Os Domínios Morfoclimáticos

Existe uma dificuldade para dividir um território (no caso, o brasileiro) em paisagens naturais: os limites de cada um dos elementos dessas paisagens, em geral, não coincidem. Assim, em determinado compartimento do relevo – por exemplo, um planalto –, nem sempre o clima ou a vegetação são semelhantes em toda a sua extensão. E um determinado tipo de clima pode abranger um planalto e uma planície, bem como vários tipos de vegetação (por causa das variações do relevo, da umidade ou do solo).

Costuma-se utilizar os domínios morfoclimáticos (morfo, ‘forma’, que, nesse caso, se refere ao relevo; climático, relativo ao ‘clima’) por causa da importância do relevo e do clima na formação de cada conjunto.
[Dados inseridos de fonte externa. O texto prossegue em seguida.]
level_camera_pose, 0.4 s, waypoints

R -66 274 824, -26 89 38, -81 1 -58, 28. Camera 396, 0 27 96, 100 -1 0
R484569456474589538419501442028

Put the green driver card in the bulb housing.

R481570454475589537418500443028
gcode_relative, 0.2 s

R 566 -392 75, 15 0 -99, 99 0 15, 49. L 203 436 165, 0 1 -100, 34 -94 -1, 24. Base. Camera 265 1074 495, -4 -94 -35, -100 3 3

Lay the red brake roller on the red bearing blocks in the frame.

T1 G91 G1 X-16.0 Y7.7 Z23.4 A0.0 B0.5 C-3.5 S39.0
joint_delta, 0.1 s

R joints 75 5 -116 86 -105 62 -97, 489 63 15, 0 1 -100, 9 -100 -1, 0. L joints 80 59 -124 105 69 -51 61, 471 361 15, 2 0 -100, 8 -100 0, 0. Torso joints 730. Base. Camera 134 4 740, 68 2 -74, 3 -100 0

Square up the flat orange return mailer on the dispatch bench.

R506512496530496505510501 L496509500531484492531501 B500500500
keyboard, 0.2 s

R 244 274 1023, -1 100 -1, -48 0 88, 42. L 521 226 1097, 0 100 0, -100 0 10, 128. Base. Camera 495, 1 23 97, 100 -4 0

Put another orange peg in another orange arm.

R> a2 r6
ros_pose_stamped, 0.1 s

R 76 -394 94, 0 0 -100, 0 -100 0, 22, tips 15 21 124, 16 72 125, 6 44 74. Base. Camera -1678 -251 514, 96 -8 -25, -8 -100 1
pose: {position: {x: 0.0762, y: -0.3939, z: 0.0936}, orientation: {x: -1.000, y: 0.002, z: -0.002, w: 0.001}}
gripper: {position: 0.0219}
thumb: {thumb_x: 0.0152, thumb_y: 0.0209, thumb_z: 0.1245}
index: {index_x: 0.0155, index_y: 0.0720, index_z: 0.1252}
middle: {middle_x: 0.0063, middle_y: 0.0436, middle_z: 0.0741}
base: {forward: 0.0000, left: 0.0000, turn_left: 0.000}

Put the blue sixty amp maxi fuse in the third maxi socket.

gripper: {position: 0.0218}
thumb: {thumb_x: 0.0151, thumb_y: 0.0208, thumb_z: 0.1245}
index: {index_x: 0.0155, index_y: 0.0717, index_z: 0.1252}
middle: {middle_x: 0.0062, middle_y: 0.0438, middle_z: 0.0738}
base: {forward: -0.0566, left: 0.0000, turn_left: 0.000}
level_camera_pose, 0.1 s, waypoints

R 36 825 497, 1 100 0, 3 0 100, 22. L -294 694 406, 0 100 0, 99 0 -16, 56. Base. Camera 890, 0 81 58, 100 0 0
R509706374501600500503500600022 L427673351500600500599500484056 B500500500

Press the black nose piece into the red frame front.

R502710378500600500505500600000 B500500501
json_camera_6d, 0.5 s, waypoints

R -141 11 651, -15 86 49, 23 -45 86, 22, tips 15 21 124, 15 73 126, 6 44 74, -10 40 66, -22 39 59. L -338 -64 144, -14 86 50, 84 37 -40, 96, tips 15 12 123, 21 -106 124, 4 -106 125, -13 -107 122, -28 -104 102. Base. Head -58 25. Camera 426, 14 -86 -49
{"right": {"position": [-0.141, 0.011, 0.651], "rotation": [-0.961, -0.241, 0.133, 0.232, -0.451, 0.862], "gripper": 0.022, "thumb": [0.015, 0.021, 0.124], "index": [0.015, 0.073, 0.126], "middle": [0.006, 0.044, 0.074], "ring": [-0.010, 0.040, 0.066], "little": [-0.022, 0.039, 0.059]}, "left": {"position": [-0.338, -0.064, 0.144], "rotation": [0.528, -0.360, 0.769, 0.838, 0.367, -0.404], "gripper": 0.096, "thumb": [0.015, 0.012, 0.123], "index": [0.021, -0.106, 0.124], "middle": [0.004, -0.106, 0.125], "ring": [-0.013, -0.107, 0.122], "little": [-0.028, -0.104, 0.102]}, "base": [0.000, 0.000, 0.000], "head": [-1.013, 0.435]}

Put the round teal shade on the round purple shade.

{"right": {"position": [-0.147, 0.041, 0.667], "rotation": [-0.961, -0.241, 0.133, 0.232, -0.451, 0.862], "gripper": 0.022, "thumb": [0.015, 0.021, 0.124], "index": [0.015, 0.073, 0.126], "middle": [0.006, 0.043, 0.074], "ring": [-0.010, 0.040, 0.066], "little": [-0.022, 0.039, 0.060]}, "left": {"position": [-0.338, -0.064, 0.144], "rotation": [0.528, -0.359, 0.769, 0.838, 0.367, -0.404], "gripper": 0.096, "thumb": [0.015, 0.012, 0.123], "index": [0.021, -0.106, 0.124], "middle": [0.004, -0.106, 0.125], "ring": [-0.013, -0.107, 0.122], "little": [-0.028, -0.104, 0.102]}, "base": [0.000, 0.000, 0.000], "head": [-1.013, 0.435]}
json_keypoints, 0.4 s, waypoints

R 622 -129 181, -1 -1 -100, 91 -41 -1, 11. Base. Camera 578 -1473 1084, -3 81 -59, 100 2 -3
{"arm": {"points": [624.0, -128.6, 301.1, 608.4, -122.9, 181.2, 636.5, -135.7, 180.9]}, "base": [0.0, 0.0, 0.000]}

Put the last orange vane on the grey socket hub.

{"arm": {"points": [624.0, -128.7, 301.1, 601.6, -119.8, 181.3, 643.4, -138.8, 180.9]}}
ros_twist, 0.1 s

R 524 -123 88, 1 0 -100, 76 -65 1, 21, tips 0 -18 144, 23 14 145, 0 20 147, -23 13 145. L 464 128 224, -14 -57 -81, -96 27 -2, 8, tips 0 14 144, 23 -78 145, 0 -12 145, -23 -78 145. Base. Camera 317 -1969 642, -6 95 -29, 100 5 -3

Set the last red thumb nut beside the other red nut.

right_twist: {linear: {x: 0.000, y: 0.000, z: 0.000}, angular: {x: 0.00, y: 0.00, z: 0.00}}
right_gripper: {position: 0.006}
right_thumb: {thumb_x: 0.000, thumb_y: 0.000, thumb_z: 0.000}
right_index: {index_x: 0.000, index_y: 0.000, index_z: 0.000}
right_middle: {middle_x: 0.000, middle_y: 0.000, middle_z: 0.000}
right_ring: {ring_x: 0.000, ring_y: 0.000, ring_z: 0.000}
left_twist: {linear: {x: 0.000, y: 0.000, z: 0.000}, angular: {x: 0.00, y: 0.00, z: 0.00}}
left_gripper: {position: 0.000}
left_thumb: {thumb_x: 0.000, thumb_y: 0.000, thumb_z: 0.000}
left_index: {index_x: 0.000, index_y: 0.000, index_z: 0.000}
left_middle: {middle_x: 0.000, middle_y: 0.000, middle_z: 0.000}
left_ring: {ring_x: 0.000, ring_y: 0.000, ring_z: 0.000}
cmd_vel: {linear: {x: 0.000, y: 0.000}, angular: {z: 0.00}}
Mas isso não significa que cada conjunto seja delimitado apenas pelo clima ou pelo relevo, pois há uma superposição, uma coincidência, entre os domínios morfoclimáticos, fitogeográficos (referentes à vegetação), hidrográficos e pedológicos (referentes ao solo).

No Brasil, podemos reconhecer seis principais domínios morfoclimáticos, criados pelo geógrafo Aziz Ab’Saber em 1965: Domínio Amazônico; Domínio da Caatinga; Domínio do Cerrado; Domínio da Araucária; Domínio das Pradarias; e Domínio dos Mares de Morros. Entre esses seis domínios, inserem-se numerosas faixas de transição, com elementos típicos de dois ou mais deles; entre dois domínios morfoclimáticos há, geralmente, faixas de transição, onde aparecem elementos que ora são típicos de um conjunto, ora de outro.